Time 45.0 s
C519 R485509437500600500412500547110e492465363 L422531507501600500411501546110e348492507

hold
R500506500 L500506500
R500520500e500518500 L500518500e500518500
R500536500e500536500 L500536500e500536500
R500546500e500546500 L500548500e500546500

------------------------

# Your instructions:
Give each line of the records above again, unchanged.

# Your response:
Time 45.0 s
C519 R485509437500600500412500547110e492465363 L422531507501600500411501546110e348492507

hold
R500506500 L500506500
R500520500e500518500 L500518500e500518500
R500536500e500536500 L500536500e500536500
R500546500e500546500 L500548500e500546500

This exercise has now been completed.